In $\triangle DOE$ and $\triangle BOF$
$\angle DEO=\angle BFO$ (each 90)
$\angle DOE=\angle BOF$ (VOA)
$OD=OB$ (given)
$\triangle DOE\cong\triangle BOF$ (AAS)
$DE=BF$ (cpct) …(1)
Also, $ar\ (\triangle DOE)=ar\ (\triangle BOF)$ …(2)

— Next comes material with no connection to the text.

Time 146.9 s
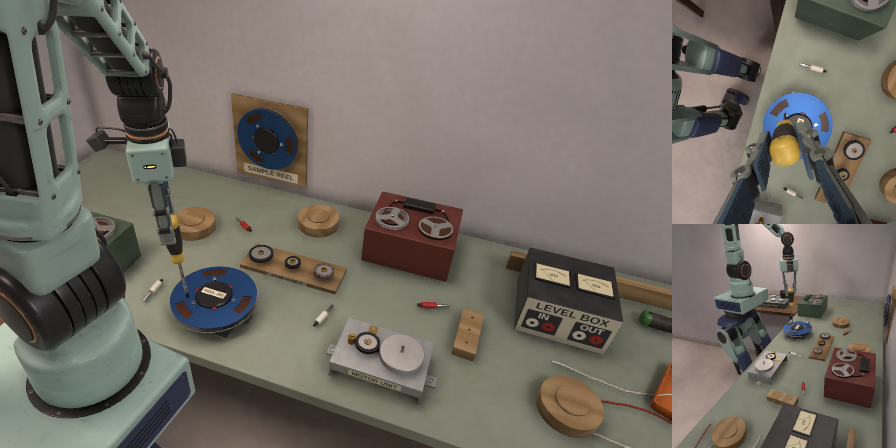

In $\triangle DEC$ and $\triangle BFA$
$\angle DEC=\angle BFA$ (each 90)
$CD=AB$ (given)
$DE=BF$ (From 1)
$\triangle DEC\cong\triangle BFA$ (RHS)
Also, $ar\ (\triangle DEC=ar\ (\triangle BFA)$ …(3)
Adding (2) and (3) we get
$ar\ (\triangle DOC)=ar\ (\triangle AOB)$
(ii) $ar\ (\triangle DOC)=ar\ (\triangle AOB)$
$\Rightarrow ar\ (\triangle DOC+ar\ \triangle OCB)=ar\ (\triangle AOB)+ar\ (\triangle OCB)\\ \\ \Rightarrow ar\ \triangle DCB=ar\ (\triangle ACB)$
(iii) $DA||BC$
$\angle FBO=\angle EDO$ ….(4) $(\because\ \triangle DOE\cong\triangle BOF)\\ \\ \angle FBA=\angle EDC\ (\because\ \triangle DEC\cong\triangle BFA)$
Adding (4) and (5) we get
$\angle ABD=\angle CDB\\ \\ \therefore DC||AB$
we get $DC||AB$ and $DC||CB$
So, $ABCD$ is a parallelogram